We hate to say this but, we told you so. On February 27th we published an article with the title Recession is Imminent: We Need A Travel Ban NOW and predicted a US recession when the S&P 500 Index was trading at the 3150 level. We also told you to short the market and buy long-term Treasury bonds. Our article also called for a total international travel ban. While we were warning you, President Trump minimized the threat and failed to act promptly. As a result of his inaction, we will now experience a deeper recession (see why hell is coming).
In these volatile markets we scrutinize hedge fund filings to get a reading on which direction each stock might be going. Keeping this in mind, let's take a look at whether Cabot Corporation (NYSE:CBT) is a good investment right now. We like to check what the smart money thinks first before doing extensive research on a given stock. Although there have been several high profile failed hedge fund picks, the consensus picks among hedge fund investors have historically outperformed the market after adjusting for known risk attributes. It's not surprising given that hedge funds have access to better information and more resources to predict the winners in the stock market.

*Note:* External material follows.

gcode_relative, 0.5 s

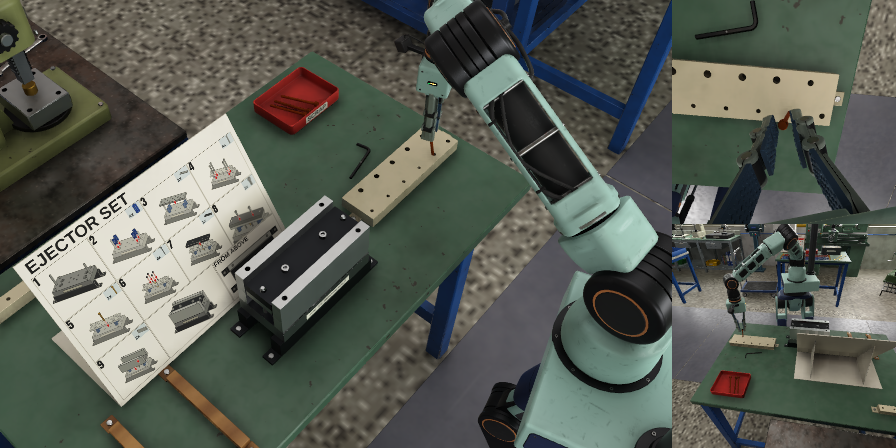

Cabot Corporation (NYSE:CBT) has seen an increase in hedge fund interest recently. CBT was in 29 hedge funds' portfolios at the end of the fourth quarter of 2019. There were 21 hedge funds in our database with CBT holdings at the end of the previous quarter. Our calculations also showed that CBT isn't among the 30 most popular stocks among hedge funds (click for Q4 rankings and see the video at the end of this article for Q3 rankings).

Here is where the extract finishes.